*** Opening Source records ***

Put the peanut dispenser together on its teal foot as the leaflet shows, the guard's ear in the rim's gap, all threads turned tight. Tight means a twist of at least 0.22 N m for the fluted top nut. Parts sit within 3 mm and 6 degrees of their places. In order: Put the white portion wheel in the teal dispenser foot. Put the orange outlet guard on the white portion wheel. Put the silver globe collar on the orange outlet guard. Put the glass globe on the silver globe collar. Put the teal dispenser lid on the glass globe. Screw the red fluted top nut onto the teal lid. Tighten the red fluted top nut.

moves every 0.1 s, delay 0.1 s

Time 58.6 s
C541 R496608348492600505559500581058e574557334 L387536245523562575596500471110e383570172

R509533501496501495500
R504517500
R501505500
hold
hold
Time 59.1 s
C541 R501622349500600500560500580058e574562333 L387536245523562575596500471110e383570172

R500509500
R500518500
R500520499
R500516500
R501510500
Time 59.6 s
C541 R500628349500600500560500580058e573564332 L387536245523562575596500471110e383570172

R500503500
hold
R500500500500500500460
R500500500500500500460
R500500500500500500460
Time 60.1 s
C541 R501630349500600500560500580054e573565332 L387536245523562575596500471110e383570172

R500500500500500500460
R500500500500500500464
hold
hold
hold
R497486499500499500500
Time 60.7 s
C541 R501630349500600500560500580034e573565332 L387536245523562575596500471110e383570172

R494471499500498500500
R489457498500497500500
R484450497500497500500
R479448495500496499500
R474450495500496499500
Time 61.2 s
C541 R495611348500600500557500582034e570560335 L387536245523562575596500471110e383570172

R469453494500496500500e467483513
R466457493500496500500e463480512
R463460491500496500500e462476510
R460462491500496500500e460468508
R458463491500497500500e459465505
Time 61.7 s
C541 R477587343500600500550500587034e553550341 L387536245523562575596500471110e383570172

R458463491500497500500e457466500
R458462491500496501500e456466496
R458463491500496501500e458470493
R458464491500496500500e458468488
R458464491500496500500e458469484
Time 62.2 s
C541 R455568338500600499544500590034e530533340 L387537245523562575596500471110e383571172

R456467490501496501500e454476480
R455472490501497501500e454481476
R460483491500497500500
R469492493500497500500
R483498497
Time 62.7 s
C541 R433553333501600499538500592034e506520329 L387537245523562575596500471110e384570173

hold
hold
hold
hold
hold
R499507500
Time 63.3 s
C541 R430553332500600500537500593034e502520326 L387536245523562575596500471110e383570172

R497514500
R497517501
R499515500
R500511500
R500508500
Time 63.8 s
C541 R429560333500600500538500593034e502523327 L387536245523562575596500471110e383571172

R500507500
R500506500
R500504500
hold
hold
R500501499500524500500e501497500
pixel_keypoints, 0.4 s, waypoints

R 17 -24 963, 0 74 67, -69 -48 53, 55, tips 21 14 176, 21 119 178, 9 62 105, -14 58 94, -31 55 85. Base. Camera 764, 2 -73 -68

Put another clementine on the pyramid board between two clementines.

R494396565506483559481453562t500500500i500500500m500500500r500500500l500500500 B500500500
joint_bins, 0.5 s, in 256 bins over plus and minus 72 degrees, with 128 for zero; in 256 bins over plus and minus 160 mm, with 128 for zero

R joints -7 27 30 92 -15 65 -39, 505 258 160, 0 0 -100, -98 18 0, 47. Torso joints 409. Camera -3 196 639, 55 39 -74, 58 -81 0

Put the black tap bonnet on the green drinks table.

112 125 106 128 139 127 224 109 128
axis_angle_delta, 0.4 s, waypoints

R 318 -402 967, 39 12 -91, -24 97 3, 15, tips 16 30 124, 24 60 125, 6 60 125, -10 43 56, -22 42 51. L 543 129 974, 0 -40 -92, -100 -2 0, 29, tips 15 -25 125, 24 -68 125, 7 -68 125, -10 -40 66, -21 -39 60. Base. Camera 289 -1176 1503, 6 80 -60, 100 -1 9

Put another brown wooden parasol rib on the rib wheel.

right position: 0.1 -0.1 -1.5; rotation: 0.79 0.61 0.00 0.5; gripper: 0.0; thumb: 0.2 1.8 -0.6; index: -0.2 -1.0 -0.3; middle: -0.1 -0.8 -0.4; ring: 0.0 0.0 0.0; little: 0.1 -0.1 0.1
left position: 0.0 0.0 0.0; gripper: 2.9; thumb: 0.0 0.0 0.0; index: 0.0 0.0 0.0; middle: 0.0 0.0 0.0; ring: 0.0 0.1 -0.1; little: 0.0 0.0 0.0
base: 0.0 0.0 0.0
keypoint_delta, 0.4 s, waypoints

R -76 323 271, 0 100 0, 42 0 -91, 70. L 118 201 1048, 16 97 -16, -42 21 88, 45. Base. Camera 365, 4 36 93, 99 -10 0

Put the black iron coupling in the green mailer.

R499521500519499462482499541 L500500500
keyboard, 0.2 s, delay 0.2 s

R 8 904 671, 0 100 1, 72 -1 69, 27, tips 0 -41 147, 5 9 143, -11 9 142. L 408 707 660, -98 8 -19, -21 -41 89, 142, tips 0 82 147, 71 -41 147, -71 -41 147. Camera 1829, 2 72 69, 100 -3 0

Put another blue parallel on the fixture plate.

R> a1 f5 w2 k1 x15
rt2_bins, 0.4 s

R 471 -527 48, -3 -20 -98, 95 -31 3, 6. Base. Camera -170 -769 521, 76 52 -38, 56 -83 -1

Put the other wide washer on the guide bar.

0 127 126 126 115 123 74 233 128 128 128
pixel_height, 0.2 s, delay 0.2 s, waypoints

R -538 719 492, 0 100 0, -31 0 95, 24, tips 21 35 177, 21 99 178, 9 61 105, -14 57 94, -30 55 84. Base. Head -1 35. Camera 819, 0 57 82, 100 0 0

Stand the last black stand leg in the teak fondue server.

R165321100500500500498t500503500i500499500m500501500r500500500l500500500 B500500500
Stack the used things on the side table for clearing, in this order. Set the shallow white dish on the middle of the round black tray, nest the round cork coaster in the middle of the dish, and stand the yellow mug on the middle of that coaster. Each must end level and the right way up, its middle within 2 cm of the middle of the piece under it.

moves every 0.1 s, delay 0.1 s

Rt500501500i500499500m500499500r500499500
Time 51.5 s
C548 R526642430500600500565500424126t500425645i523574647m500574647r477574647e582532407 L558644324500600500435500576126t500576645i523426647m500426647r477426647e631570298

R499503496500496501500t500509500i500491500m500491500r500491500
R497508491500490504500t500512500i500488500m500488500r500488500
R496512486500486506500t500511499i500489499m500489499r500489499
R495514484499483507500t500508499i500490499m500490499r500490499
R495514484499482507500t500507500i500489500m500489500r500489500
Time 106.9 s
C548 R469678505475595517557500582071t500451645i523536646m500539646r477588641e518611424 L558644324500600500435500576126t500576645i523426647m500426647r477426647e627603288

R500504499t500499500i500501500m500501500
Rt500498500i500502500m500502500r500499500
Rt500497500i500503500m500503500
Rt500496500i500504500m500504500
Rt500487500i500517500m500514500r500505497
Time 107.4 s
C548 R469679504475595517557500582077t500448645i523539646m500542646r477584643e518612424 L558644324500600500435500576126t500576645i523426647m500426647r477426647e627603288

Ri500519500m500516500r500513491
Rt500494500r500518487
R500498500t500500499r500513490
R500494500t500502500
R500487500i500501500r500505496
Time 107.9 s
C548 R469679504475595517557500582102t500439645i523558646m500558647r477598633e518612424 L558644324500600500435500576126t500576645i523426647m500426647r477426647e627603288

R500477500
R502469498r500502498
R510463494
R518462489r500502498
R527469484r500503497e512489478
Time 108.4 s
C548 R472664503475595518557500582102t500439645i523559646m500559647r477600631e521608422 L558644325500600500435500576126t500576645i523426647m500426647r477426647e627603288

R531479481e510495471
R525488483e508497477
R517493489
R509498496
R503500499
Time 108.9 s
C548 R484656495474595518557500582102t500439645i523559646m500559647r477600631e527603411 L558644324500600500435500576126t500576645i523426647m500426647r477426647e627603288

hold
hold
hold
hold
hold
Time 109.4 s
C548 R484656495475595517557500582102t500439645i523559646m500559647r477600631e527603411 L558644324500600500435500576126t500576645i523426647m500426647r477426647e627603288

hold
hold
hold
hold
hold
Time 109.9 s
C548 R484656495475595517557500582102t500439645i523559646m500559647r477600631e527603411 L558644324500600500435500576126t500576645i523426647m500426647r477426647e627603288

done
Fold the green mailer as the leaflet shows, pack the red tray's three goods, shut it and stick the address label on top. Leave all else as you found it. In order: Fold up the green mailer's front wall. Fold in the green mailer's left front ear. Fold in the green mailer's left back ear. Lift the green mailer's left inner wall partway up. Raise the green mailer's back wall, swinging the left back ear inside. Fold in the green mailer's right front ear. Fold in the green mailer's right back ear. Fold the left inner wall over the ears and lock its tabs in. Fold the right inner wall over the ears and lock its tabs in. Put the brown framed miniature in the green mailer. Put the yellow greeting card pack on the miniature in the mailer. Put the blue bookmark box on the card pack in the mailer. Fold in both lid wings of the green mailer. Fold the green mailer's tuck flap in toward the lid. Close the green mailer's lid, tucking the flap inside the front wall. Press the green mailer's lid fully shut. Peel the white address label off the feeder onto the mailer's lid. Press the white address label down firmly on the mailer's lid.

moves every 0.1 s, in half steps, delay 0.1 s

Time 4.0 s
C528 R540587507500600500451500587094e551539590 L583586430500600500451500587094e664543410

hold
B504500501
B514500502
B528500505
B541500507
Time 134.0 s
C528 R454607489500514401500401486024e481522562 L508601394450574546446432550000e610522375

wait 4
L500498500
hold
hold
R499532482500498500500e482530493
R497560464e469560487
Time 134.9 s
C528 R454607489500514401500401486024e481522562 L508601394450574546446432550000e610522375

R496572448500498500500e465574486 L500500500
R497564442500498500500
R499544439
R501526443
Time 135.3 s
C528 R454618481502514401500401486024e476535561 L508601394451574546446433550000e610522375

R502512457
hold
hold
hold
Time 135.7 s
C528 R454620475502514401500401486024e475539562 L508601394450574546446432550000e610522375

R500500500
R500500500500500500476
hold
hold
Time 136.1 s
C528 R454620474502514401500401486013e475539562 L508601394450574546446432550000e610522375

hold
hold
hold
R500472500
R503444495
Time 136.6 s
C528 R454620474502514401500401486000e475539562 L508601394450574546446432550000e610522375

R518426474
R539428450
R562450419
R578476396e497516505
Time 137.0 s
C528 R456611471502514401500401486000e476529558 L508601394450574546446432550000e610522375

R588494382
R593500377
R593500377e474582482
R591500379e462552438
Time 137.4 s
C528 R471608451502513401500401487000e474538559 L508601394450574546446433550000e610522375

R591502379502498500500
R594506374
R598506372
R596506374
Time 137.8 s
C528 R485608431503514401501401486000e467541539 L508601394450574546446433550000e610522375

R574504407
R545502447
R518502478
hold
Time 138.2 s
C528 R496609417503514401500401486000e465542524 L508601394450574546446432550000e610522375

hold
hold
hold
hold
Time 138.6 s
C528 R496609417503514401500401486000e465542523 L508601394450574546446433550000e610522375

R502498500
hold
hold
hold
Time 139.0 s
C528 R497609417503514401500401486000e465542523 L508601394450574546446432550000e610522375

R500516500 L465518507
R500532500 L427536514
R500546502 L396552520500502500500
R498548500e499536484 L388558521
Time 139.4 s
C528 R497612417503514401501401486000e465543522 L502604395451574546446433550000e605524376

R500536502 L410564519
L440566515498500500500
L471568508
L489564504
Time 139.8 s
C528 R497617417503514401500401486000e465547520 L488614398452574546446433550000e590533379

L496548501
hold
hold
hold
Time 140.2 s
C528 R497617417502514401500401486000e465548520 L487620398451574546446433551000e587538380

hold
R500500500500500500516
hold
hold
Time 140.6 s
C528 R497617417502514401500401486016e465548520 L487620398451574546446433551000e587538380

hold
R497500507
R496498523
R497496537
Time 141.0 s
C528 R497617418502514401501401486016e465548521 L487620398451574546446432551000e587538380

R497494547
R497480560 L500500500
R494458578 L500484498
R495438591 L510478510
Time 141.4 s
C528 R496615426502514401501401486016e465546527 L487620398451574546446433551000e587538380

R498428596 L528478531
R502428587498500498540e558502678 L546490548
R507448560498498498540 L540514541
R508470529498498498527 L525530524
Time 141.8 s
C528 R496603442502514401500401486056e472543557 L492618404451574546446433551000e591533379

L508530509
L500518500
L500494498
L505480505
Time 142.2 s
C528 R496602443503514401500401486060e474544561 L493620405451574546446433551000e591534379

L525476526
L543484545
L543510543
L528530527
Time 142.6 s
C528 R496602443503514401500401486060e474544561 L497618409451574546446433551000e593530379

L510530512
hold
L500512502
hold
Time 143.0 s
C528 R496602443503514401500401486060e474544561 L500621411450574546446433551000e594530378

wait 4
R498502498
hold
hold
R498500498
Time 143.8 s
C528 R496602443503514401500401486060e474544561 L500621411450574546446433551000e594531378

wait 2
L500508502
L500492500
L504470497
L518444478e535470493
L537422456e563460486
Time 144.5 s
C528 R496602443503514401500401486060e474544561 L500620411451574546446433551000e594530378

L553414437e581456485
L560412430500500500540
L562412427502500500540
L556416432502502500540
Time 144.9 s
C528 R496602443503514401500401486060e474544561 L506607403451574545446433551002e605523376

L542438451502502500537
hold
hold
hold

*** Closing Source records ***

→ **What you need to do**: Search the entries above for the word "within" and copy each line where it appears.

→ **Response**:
Put the peanut dispenser together on its teal foot as the leaflet shows, the guard's ear in the rim's gap, all threads turned tight. Tight means a twist of at least 0.22 N m for the fluted top nut. Parts sit within 3 mm and 6 degrees of their places. In order: Put the white portion wheel in the teal dispenser foot. Put the orange outlet guard on the white portion wheel. Put the silver globe collar on the orange outlet guard. Put the glass globe on the silver globe collar. Put the teal dispenser lid on the glass globe. Screw the red fluted top nut onto the teal lid. Tighten the red fluted top nut.
Stack the used things on the side table for clearing, in this order. Set the shallow white dish on the middle of the round black tray, nest the round cork coaster in the middle of the dish, and stand the yellow mug on the middle of that coaster. Each must end level and the right way up, its middle within 2 cm of the middle of the piece under it.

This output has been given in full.